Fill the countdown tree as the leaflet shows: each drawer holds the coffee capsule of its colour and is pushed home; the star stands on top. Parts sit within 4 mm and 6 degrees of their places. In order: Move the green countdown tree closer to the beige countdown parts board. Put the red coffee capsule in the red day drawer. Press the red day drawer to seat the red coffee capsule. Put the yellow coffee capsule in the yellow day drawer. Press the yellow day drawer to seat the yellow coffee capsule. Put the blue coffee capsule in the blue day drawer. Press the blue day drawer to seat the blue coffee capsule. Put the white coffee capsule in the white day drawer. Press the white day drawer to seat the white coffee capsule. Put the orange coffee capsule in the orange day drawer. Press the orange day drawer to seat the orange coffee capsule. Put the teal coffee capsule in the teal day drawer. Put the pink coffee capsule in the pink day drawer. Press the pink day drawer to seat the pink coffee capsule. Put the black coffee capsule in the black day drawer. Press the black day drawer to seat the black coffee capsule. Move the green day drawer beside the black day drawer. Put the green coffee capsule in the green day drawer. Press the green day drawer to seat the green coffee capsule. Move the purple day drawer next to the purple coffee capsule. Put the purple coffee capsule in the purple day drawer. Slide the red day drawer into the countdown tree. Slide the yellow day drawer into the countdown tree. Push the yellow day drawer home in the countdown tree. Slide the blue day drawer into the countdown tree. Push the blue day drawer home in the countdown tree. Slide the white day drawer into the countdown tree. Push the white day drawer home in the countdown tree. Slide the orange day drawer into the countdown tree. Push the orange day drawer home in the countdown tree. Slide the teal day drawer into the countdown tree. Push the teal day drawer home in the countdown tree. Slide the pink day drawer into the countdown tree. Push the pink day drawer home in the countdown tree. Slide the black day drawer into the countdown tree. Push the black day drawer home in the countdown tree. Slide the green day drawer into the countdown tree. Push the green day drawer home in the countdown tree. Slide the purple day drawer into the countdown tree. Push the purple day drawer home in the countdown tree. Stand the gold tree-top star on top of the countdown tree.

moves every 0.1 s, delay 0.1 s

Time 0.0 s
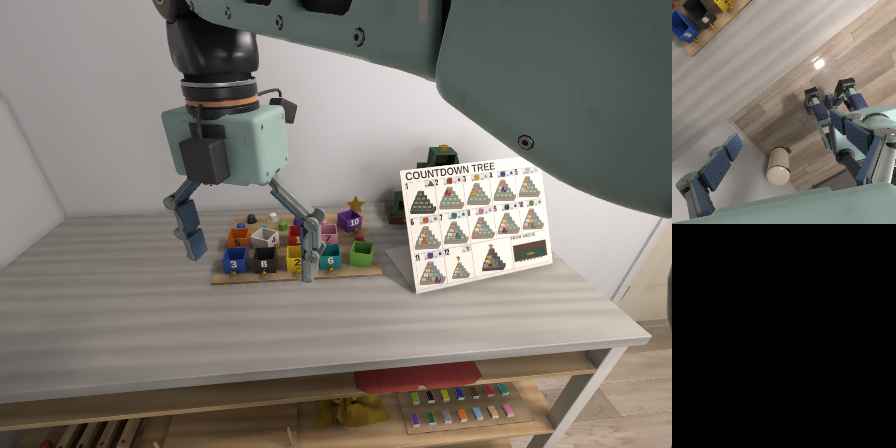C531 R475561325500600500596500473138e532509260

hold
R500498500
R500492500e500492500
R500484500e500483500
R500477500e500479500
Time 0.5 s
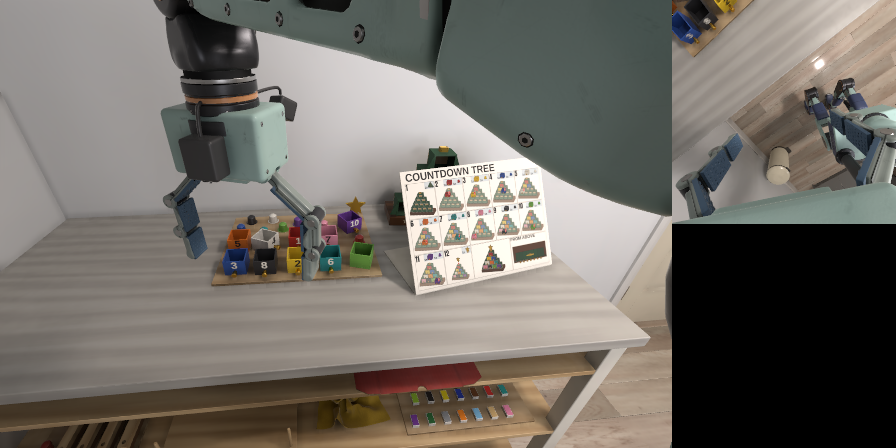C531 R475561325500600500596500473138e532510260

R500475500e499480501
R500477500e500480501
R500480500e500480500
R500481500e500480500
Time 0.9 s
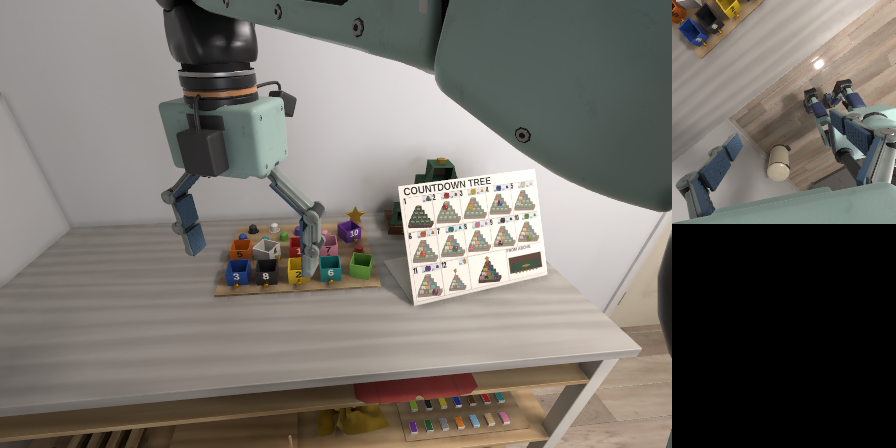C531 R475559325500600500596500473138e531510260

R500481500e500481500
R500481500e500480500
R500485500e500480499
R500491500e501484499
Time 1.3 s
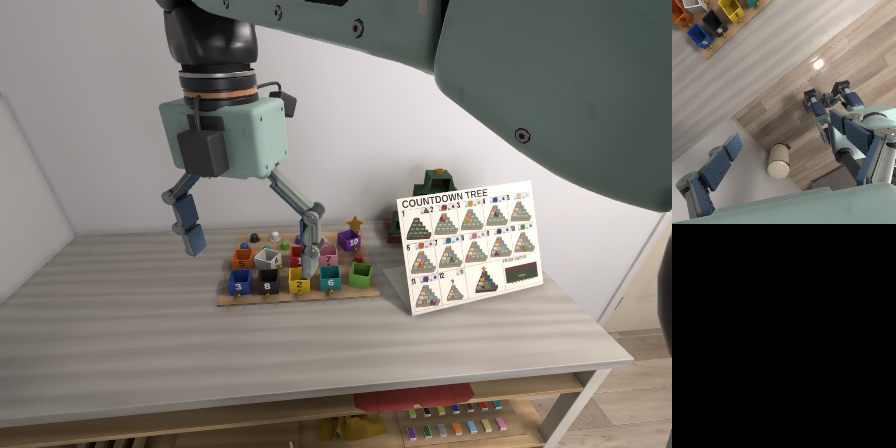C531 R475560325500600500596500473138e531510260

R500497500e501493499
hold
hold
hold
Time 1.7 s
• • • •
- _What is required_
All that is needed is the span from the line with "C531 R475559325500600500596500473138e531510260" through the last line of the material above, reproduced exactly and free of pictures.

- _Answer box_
C531 R475559325500600500596500473138e531510260

R500481500e500481500
R500481500e500480500
R500485500e500480499
R500491500e501484499
Time 1.3 s
C531 R475560325500600500596500473138e531510260

R500497500e501493499
hold
hold
hold
Time 1.7 s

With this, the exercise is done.